Поставила чай и долго смотрела в окно, как пухло лежит под деревьями, в лунках, вскопанная земля, как с голых веток сыплются птицы на яркую траву, как замерли облака в синем глубоком небе.
Весна.
До чего же хорошо вернуться домой! И как хорошо, что у каждого есть дом, мир привычных вещей, среди которых прошла жизнь! Зачем-то уехала, наивно верила, что издалека, из прошлого лучше увижу свой сегодняшний день… Но куда бы мы ни уезжали, рядом с нами всегда живут заботы и беды сегодняшнего дня. Прошлое стало чужим, а чужое никогда и ничему не учит.
На фоне неба вырисовывалась крона тополя, густо усеянная грачами, похожими издалека на черные обгоревшие листья. Как будто дерево пережило пожар. Вдруг грачи взмыли все разом вверх, и крона тополя стала прозрачной, голой, над ней, взрывая воздух криками, черной тучей кружились птицы.
Кира Сергеевна долго пила чай, разбирала почту, сложенную на столе. Запоздалые поздравления с женским днем, письма от коллег, с которыми летом была на семинаре, Ленкин рисунок, под ним — милые каракули: «Любимой Кире, будем жить все в мире». Не иначе, Иринино творчество.

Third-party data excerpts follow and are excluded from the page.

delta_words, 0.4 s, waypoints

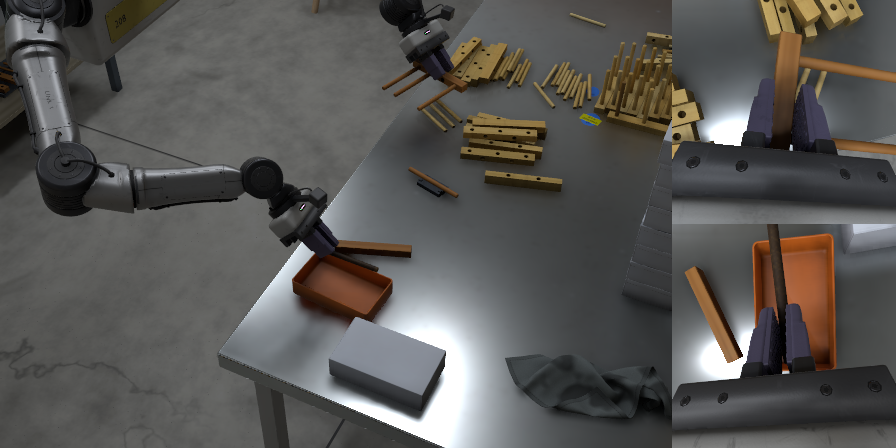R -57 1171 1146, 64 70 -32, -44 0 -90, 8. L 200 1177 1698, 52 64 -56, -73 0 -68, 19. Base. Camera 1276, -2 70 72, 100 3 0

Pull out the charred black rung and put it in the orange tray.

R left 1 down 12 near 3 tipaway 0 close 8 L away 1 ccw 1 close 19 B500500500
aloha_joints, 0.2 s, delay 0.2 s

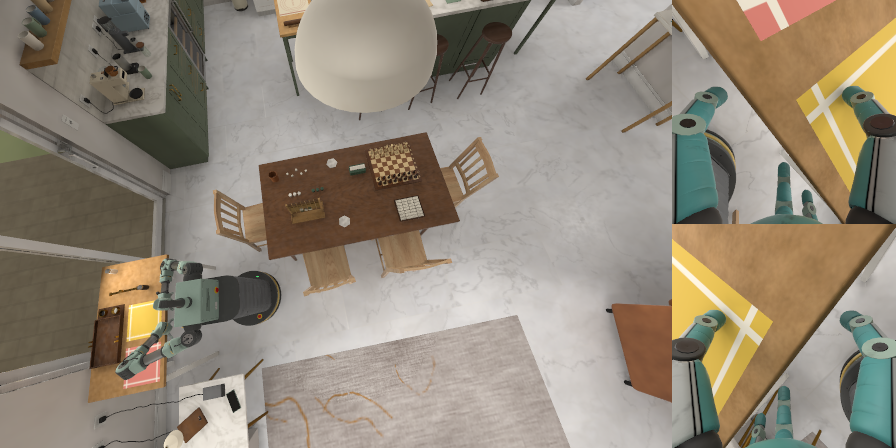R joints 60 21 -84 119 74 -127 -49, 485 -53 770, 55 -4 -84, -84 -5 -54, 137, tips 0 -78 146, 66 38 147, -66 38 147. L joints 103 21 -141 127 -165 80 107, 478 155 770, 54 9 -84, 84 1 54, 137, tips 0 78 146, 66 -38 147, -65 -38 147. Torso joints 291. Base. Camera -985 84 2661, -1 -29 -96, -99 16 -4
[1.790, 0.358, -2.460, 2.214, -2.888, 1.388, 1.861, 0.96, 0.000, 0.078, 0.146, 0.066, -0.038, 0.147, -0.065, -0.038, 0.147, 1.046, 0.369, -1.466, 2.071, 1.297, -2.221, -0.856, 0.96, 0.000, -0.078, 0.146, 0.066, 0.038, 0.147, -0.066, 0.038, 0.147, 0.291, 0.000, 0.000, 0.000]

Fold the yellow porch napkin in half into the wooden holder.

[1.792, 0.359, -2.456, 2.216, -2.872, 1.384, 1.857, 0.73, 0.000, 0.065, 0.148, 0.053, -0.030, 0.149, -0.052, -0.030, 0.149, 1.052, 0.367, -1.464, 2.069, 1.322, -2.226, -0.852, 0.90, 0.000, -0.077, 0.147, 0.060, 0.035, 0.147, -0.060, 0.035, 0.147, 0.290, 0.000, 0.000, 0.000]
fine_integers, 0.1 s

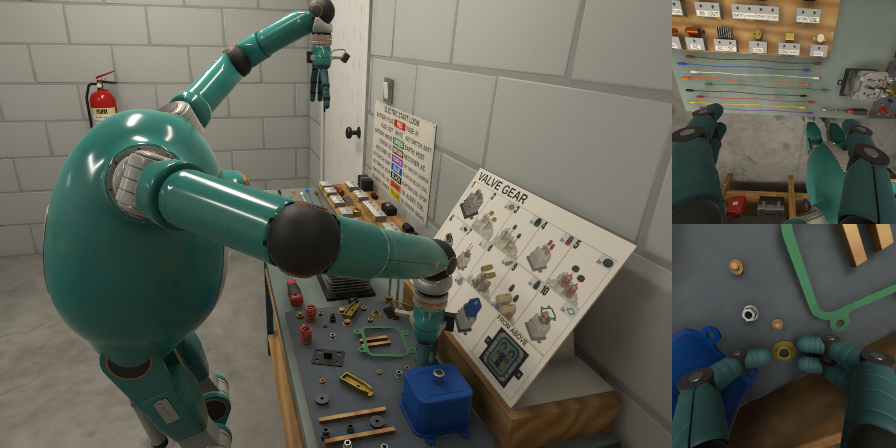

На плите стояла холодная кастрюля, Кира Сергеевна подняла крышку и удивилась: вареники с картошкой, зажаренные салом и луком, как любил Александр Степанович.
Медленно обошла комнаты. Провела пальцем по полировке стола — тонкая скобочка пыли осталась на пальце. Здесь убирали вчера, не раньше. Заглянула на балкон, увидела, как странно висят его сорочки. Правильно прихвачены прищепками за подол. Он вешал иначе, воротничком кверху.
Вдруг она поняла: вчера здесь была женщина. Уборка, вареники, сорочки — все это могла только женщина. Он бы так не смог, да и зачем ему, он не знал, что я быстро вернусь.
Что-то ударило в голову, забилось в висках, она закрыла глаза, постояла так. Потом опять пошла в комнаты, осмотрела все, желая и боясь найти следы: оброненную шпильку, забытую пудру, носовой платок… Все молчало, все было полно вражды и тайны.
Как он мог, как смел приводить ее сюда! Впускать в мой дом! Стыдно, безнравственно, он и сегодня может привести ее, ведь не знает, что я уже дома, — дойти до того, чтобы приводить сюда своих шлюх! Снять трубку сейчас, сказать ему: «Ты все перепутал, любезный, здесь не дом свиданий, поищи другое место!»
Но она, конечно, не позвонила. Стояла, не зная, что делать. Хотелось бежать из этого вычищенного, но грязного места, где каждая вещь осквернена прикосновением чужих нечистых рук.
Открыла чемодан. Выложила подарки, гостинцы, запихнула в сумку. Хотела убрать чемодан и передумала, выволокла в прихожую. Пусть сразу увидит!
Оделась, схватила сумку. Постояла в прихожей, где все стало чужим: выстроенные в ряд щетки, какие-то пояса на вешалке — чьи они? Бумажная роза свисает с зеркала — какая гадость!
Куда теперь? Только четыре часа, Ирина приходит в шесть. Но и здесь оставаться нельзя.
Она шла по улице, быстро и зло стучали каблуки сапожек. Надо было выбросить ту розу — к чертовой матери! Женщина с мещанским вкусом украсила его жилище. Мое жилище!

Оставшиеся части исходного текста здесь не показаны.